The roster isn’t young, as some claim. It has young players like all teams. Yet it has a veteran quarterback, veteran players dotted all over the offense and defense. It’s an expensive roster, in terms of players and picks. Yet the results are mediocre at best.
What, exactly, is the benefit of having Pete Carroll as the Seahawks coach at the moment?
I’m not trying to be tricky here. Can someone explain to me what the benefit is?
Right now I’m looking at a NFC West with two fantastic offensive minded coaches who are 4-0 against Carroll. I’m seeing one playoff win in six years, possibly extending to seven in a few weeks. I see little to be encouraged about in terms of scheming, results or development.
Increasingly I’m looking at a record where Carroll was 15-19 before Russell Wilson, 113-60-1 with Wilson and 15-16 since trading him. In other words, 30-35 when Carroll doesn’t have the peak LOB defense and Marshawn Lynch or Wilson’s best years.
Is another round of coordinator changes going to make any difference? If the Seahawks have to move on from Wagner, Adams and Diggs in the off-season, while potentially losing free agents Leonard Williams and Jordyn Brooks, is another reset of sorts on the cards? How many of these does Carroll get?
And if, as former NFL GM Randy Mueller suggested this week, bigger changes are required and aren’t aligned to the timeframe of a 72-year-old coach who needs to win now, isn’t it time to consider what, to many, was once considered unthinkable?
The Seahawks are not close. They are not getting closer.

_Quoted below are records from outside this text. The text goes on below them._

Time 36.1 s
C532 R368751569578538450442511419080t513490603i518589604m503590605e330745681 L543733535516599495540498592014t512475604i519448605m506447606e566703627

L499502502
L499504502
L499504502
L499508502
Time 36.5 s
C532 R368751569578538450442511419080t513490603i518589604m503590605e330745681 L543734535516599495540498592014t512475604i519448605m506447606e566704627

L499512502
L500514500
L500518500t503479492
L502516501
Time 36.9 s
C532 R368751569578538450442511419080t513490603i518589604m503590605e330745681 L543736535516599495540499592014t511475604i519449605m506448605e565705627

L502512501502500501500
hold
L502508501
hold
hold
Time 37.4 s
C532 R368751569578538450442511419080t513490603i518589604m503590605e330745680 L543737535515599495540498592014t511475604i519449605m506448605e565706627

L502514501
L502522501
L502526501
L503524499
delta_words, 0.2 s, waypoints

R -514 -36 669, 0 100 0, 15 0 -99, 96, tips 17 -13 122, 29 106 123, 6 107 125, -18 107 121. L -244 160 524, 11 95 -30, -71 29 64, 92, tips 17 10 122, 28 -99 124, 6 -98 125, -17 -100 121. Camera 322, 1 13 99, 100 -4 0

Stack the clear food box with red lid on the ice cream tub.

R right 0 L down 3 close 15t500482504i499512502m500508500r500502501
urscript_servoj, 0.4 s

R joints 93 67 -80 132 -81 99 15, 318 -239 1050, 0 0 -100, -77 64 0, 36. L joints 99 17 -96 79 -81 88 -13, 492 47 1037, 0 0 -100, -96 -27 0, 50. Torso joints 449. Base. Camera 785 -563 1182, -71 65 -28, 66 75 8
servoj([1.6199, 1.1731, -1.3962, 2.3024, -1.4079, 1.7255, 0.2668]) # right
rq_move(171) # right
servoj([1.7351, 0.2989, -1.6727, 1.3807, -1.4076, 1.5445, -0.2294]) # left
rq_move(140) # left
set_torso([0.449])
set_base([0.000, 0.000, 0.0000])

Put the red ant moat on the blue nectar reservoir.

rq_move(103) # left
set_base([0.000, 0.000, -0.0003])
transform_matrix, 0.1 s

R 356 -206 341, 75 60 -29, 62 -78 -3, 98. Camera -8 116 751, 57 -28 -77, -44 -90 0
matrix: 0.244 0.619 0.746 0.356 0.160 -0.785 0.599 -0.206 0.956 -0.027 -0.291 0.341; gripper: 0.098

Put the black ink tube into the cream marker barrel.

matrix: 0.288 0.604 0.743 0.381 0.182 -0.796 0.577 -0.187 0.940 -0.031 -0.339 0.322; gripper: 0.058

John Middlekauff noted in his reaction of today’s game:
“Don’t things run their course? Andy Reid once got fired in Philadelphia. Things just end. I watched Pete Carroll today and he has no answers, he’s had an incredible run, he resurrected the franchise, he gave them a competitiveness that they’ve not had. But it’s over.”
My fear is that what will actually happen is even more aggression in the off-season, with long-term planning thrown to the wolves in the desperation to rapidly improve with Carroll’s contract running out in 2025. The chances of such a situation working out are remote, unless you’re bringing in Tom Brady and his entourage as Tampa Bay did a few years ago.
I think Carroll, when he watches back the TV copy of the Niners game, will see that graphic Fox showed with Seattle’s record against the 49ers with Wilson and how they’re winless without him. I imagine him thinking about Jayden Daniels (for example) making the miraculous happen just as Wilson did and they’ll trade the farm to get him. Who knows how that works out but at least everyone will be excited, right up until the point the same issues keep emerging because the Seahawks are so schematically uncultured compared to their main NFC West foes.
Broader thinking is required. How do you top the 49ers and Rams? Probably by attacking them offensively in the way they so readily attack you and making the most of your weapons instead of struggling to maximise their talent. Probably by giving them something new to think about defensively, with younger and faster personnel working within the system. Probably by getting the future at quarterback in place and pairing him with your own version of Shanahan and McVay, whoever that may be, rather than relying on the man Carroll decides will be offensive coordinator next year.
In trying to achieve all of this, you might fail. But failure feels inevitable if we don’t change.
It’s time for a broader discussion to occur online and on-air about what’s best for the Seahawks.
Oh, by the way, the Seahawks currently have the #13 overall pick (the pick they’re sending to the Giants, at the moment, is #44).